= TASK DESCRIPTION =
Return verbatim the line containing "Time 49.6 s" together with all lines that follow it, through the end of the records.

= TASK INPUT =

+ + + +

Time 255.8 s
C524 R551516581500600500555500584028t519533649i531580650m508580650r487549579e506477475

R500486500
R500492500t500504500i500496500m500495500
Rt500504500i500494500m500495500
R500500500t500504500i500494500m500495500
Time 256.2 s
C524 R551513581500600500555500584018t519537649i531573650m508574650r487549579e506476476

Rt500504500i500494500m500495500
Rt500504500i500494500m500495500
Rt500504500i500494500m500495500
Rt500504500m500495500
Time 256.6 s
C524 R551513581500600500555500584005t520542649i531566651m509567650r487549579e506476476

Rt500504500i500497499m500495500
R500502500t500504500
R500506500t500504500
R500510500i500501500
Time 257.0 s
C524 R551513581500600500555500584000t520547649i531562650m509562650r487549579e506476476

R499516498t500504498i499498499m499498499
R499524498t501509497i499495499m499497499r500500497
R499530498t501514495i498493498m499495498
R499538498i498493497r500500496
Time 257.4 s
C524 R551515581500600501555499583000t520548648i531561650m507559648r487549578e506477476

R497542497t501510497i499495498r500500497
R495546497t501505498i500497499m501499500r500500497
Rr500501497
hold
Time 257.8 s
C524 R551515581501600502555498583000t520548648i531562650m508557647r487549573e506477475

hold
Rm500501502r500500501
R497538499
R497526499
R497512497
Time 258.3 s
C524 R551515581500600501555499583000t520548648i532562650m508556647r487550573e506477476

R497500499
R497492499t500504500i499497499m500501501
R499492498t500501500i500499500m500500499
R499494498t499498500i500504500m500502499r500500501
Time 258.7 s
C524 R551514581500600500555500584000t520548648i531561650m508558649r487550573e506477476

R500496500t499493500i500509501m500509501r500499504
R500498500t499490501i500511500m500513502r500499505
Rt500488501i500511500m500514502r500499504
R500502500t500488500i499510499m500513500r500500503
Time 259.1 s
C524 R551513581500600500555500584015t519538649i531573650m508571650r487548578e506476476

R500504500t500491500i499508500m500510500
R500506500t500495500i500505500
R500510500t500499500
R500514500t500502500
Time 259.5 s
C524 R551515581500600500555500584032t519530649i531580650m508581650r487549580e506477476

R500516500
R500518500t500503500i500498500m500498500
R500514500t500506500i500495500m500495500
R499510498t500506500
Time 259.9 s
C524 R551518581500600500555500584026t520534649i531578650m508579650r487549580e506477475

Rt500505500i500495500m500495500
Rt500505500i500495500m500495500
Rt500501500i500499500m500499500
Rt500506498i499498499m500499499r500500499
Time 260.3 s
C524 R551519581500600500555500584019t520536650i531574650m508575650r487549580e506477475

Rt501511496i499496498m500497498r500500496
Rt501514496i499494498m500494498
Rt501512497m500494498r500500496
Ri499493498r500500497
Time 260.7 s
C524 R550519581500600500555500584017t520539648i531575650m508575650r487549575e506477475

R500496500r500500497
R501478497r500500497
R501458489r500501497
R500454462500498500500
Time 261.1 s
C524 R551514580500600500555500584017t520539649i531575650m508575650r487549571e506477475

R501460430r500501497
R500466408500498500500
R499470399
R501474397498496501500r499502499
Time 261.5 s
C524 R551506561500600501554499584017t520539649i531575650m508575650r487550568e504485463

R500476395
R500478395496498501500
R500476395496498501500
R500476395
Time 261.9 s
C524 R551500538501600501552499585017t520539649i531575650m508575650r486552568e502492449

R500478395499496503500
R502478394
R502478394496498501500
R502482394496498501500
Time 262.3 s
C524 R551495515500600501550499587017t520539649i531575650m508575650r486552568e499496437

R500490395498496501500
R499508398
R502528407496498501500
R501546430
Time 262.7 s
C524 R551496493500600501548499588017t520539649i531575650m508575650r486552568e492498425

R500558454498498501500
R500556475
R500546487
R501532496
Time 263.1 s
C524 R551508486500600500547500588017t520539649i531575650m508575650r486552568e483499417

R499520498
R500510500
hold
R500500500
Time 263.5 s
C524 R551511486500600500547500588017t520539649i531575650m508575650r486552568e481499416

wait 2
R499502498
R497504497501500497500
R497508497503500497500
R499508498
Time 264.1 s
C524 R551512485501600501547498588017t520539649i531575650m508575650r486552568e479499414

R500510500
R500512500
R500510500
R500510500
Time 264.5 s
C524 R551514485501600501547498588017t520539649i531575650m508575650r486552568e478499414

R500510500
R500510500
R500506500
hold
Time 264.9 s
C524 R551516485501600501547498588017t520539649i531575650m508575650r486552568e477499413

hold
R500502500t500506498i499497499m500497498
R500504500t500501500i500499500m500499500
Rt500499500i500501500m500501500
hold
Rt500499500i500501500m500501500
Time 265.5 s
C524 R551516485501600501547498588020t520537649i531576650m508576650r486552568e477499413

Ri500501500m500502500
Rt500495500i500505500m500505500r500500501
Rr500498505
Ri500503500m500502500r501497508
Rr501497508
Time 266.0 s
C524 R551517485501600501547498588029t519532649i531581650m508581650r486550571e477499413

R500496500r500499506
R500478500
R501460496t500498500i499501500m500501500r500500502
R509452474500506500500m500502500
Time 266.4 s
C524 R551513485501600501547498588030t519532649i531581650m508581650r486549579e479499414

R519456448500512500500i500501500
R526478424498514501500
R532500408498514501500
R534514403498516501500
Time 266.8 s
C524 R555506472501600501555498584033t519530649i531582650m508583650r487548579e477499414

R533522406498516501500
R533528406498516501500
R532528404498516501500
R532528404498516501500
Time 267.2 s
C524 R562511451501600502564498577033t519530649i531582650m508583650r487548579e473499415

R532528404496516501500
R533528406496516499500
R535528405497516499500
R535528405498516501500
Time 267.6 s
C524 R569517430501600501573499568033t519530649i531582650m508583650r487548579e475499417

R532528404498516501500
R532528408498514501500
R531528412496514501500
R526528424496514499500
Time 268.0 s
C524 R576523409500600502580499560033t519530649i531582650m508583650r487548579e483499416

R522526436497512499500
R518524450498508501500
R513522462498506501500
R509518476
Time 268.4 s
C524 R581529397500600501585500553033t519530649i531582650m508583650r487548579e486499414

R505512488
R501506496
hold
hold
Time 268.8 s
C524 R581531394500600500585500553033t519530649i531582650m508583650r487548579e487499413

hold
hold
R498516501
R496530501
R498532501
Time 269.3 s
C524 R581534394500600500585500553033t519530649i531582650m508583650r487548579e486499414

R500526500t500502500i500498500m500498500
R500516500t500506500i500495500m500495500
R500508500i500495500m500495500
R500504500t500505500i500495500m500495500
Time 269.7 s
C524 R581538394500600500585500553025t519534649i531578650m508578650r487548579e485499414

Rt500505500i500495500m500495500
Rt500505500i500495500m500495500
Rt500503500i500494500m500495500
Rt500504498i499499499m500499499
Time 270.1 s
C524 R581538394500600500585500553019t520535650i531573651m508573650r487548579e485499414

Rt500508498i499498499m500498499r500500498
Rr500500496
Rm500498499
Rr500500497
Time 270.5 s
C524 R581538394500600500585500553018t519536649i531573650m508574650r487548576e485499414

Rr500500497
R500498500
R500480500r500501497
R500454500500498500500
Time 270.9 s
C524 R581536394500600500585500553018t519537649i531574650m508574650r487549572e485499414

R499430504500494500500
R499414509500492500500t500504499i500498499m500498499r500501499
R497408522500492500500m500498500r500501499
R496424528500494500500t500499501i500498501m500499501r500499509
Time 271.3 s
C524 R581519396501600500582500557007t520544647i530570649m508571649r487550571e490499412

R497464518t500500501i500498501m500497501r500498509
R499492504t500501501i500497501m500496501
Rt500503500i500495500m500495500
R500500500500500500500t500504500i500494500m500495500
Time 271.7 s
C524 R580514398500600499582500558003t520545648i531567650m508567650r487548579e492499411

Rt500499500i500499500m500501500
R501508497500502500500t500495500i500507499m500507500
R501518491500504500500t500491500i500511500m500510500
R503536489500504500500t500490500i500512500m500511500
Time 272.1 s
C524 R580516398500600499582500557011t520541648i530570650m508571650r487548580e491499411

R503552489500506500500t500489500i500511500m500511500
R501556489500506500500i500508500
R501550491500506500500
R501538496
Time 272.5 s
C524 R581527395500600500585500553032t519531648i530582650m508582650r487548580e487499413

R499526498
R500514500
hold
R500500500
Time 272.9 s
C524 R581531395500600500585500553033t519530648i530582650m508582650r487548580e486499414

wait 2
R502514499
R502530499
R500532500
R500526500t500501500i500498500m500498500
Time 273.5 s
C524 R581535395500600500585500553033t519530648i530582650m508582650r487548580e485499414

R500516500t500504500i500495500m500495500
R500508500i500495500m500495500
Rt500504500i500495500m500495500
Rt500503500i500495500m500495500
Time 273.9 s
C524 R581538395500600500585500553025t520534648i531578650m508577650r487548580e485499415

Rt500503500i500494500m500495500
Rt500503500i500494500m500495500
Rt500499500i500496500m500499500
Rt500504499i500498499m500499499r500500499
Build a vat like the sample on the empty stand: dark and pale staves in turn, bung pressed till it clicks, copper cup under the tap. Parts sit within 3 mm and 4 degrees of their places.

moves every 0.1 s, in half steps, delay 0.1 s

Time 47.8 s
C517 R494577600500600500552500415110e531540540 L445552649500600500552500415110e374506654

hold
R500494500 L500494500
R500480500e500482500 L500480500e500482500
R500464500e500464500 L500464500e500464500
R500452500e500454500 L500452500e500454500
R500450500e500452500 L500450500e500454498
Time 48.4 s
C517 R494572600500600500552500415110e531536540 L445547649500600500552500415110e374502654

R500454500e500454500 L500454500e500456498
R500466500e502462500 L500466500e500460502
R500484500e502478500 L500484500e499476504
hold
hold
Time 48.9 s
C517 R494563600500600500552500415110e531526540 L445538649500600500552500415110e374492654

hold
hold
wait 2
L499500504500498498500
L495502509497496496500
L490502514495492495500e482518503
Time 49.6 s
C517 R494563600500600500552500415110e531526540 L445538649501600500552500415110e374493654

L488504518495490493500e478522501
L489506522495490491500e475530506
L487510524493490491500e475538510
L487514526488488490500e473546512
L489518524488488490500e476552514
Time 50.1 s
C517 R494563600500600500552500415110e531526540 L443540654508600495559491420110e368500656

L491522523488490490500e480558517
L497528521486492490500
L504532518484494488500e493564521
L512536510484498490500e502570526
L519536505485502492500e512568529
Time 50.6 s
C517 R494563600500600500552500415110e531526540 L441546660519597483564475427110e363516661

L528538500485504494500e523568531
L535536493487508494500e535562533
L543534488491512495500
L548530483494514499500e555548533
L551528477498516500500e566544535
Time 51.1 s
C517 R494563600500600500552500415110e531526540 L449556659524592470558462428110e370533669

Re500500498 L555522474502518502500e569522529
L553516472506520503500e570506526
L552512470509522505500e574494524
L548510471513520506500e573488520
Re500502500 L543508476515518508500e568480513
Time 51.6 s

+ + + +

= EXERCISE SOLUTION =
Time 49.6 s
C517 R494563600500600500552500415110e531526540 L445538649501600500552500415110e374493654

L488504518495490493500e478522501
L489506522495490491500e475530506
L487510524493490491500e475538510
L487514526488488490500e473546512
L489518524488488490500e476552514
Time 50.1 s
C517 R494563600500600500552500415110e531526540 L443540654508600495559491420110e368500656

L491522523488490490500e480558517
L497528521486492490500
L504532518484494488500e493564521
L512536510484498490500e502570526
L519536505485502492500e512568529
Time 50.6 s
C517 R494563600500600500552500415110e531526540 L441546660519597483564475427110e363516661

L528538500485504494500e523568531
L535536493487508494500e535562533
L543534488491512495500
L548530483494514499500e555548533
L551528477498516500500e566544535
Time 51.1 s
C517 R494563600500600500552500415110e531526540 L449556659524592470558462428110e370533669

Re500500498 L555522474502518502500e569522529
L553516472506520503500e570506526
L552512470509522505500e574494524
L548510471513520506500e573488520
Re500502500 L543508476515518508500e568480513
Time 51.6 s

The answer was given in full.